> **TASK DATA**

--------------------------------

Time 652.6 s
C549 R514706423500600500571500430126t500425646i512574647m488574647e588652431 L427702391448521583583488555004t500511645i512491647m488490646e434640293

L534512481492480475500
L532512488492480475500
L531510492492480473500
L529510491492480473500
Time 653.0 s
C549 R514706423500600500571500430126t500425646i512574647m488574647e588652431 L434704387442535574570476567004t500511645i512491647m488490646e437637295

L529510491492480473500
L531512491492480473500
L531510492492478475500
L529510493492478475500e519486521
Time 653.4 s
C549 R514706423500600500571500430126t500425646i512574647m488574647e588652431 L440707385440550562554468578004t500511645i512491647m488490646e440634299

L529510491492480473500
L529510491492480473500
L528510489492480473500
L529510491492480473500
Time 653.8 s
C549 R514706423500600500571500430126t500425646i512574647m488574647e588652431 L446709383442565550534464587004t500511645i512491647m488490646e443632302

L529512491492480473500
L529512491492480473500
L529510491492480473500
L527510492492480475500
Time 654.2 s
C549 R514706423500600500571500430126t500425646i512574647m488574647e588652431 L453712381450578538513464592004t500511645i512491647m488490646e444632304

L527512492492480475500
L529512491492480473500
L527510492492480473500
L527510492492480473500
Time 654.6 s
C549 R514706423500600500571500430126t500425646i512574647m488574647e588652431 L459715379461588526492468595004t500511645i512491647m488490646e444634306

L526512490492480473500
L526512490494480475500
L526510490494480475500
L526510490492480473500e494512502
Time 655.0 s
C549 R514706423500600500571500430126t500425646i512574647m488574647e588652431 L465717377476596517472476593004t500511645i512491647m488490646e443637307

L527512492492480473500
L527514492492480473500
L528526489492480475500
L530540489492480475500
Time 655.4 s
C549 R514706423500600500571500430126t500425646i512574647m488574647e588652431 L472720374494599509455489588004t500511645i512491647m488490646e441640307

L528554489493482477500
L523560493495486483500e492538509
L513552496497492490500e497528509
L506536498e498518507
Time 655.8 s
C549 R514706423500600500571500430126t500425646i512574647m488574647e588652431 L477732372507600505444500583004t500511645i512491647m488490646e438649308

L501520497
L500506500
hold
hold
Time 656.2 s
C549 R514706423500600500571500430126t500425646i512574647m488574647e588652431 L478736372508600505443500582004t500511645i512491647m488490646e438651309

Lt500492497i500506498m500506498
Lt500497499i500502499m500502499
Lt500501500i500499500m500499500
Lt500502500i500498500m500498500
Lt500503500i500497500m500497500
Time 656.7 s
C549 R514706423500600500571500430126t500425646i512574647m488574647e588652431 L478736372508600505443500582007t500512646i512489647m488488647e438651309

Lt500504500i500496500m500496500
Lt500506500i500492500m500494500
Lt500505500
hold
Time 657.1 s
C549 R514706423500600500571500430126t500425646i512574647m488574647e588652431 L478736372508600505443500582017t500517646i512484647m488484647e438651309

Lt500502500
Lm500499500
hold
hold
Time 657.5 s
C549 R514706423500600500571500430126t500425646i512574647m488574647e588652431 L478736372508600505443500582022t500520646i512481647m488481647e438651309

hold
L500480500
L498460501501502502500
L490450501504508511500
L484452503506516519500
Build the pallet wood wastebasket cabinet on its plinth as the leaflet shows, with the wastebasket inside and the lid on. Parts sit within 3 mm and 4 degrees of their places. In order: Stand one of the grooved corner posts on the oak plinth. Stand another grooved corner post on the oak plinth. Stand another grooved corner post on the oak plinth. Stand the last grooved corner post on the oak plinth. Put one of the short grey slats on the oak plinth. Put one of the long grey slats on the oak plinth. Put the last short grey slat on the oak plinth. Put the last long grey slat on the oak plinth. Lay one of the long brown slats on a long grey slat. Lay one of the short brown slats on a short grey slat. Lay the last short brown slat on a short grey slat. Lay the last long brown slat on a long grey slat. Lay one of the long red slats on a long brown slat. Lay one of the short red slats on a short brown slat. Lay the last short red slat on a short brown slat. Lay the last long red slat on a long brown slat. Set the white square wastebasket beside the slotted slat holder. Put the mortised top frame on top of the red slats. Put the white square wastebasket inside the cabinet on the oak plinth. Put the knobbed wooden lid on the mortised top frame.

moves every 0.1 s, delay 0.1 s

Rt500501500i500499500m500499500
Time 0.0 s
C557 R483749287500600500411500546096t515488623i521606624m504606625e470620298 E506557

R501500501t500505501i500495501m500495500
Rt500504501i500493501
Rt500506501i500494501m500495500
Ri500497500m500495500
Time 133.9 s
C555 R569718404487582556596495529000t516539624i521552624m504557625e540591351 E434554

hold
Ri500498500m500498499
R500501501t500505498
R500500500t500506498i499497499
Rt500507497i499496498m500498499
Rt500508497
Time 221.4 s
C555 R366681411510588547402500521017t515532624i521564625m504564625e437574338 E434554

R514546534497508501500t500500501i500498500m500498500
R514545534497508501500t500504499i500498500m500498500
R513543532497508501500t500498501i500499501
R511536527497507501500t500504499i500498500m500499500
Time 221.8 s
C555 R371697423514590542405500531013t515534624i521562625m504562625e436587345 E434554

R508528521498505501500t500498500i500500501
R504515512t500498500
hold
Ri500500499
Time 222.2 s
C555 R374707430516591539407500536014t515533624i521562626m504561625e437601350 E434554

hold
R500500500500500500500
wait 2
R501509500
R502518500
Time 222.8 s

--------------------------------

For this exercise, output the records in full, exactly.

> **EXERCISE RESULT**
Time 652.6 s
C549 R514706423500600500571500430126t500425646i512574647m488574647e588652431 L427702391448521583583488555004t500511645i512491647m488490646e434640293

L534512481492480475500
L532512488492480475500
L531510492492480473500
L529510491492480473500
Time 653.0 s
C549 R514706423500600500571500430126t500425646i512574647m488574647e588652431 L434704387442535574570476567004t500511645i512491647m488490646e437637295

L529510491492480473500
L531512491492480473500
L531510492492478475500
L529510493492478475500e519486521
Time 653.4 s
C549 R514706423500600500571500430126t500425646i512574647m488574647e588652431 L440707385440550562554468578004t500511645i512491647m488490646e440634299

L529510491492480473500
L529510491492480473500
L528510489492480473500
L529510491492480473500
Time 653.8 s
C549 R514706423500600500571500430126t500425646i512574647m488574647e588652431 L446709383442565550534464587004t500511645i512491647m488490646e443632302

L529512491492480473500
L529512491492480473500
L529510491492480473500
L527510492492480475500
Time 654.2 s
C549 R514706423500600500571500430126t500425646i512574647m488574647e588652431 L453712381450578538513464592004t500511645i512491647m488490646e444632304

L527512492492480475500
L529512491492480473500
L527510492492480473500
L527510492492480473500
Time 654.6 s
C549 R514706423500600500571500430126t500425646i512574647m488574647e588652431 L459715379461588526492468595004t500511645i512491647m488490646e444634306

L526512490492480473500
L526512490494480475500
L526510490494480475500
L526510490492480473500e494512502
Time 655.0 s
C549 R514706423500600500571500430126t500425646i512574647m488574647e588652431 L465717377476596517472476593004t500511645i512491647m488490646e443637307

L527512492492480473500
L527514492492480473500
L528526489492480475500
L530540489492480475500
Time 655.4 s
C549 R514706423500600500571500430126t500425646i512574647m488574647e588652431 L472720374494599509455489588004t500511645i512491647m488490646e441640307

L528554489493482477500
L523560493495486483500e492538509
L513552496497492490500e497528509
L506536498e498518507
Time 655.8 s
C549 R514706423500600500571500430126t500425646i512574647m488574647e588652431 L477732372507600505444500583004t500511645i512491647m488490646e438649308

L501520497
L500506500
hold
hold
Time 656.2 s
C549 R514706423500600500571500430126t500425646i512574647m488574647e588652431 L478736372508600505443500582004t500511645i512491647m488490646e438651309

Lt500492497i500506498m500506498
Lt500497499i500502499m500502499
Lt500501500i500499500m500499500
Lt500502500i500498500m500498500
Lt500503500i500497500m500497500
Time 656.7 s
C549 R514706423500600500571500430126t500425646i512574647m488574647e588652431 L478736372508600505443500582007t500512646i512489647m488488647e438651309

Lt500504500i500496500m500496500
Lt500506500i500492500m500494500
Lt500505500
hold
Time 657.1 s
C549 R514706423500600500571500430126t500425646i512574647m488574647e588652431 L478736372508600505443500582017t500517646i512484647m488484647e438651309

Lt500502500
Lm500499500
hold
hold
Time 657.5 s
C549 R514706423500600500571500430126t500425646i512574647m488574647e588652431 L478736372508600505443500582022t500520646i512481647m488481647e438651309

hold
L500480500
L498460501501502502500
L490450501504508511500
L484452503506516519500
Build the pallet wood wastebasket cabinet on its plinth as the leaflet shows, with the wastebasket inside and the lid on. Parts sit within 3 mm and 4 degrees of their places. In order: Stand one of the grooved corner posts on the oak plinth. Stand another grooved corner post on the oak plinth. Stand another grooved corner post on the oak plinth. Stand the last grooved corner post on the oak plinth. Put one of the short grey slats on the oak plinth. Put one of the long grey slats on the oak plinth. Put the last short grey slat on the oak plinth. Put the last long grey slat on the oak plinth. Lay one of the long brown slats on a long grey slat. Lay one of the short brown slats on a short grey slat. Lay the last short brown slat on a short grey slat. Lay the last long brown slat on a long grey slat. Lay one of the long red slats on a long brown slat. Lay one of the short red slats on a short brown slat. Lay the last short red slat on a short brown slat. Lay the last long red slat on a long brown slat. Set the white square wastebasket beside the slotted slat holder. Put the mortised top frame on top of the red slats. Put the white square wastebasket inside the cabinet on the oak plinth. Put the knobbed wooden lid on the mortised top frame.

moves every 0.1 s, delay 0.1 s

Rt500501500i500499500m500499500
Time 0.0 s
C557 R483749287500600500411500546096t515488623i521606624m504606625e470620298 E506557

R501500501t500505501i500495501m500495500
Rt500504501i500493501
Rt500506501i500494501m500495500
Ri500497500m500495500
Time 133.9 s
C555 R569718404487582556596495529000t516539624i521552624m504557625e540591351 E434554

hold
Ri500498500m500498499
R500501501t500505498
R500500500t500506498i499497499
Rt500507497i499496498m500498499
Rt500508497
Time 221.4 s
C555 R366681411510588547402500521017t515532624i521564625m504564625e437574338 E434554

R514546534497508501500t500500501i500498500m500498500
R514545534497508501500t500504499i500498500m500498500
R513543532497508501500t500498501i500499501
R511536527497507501500t500504499i500498500m500499500
Time 221.8 s
C555 R371697423514590542405500531013t515534624i521562625m504562625e436587345 E434554

R508528521498505501500t500498500i500500501
R504515512t500498500
hold
Ri500500499
Time 222.2 s
C555 R374707430516591539407500536014t515533624i521562626m504561625e437601350 E434554

hold
R500500500500500500500
wait 2
R501509500
R502518500
Time 222.8 s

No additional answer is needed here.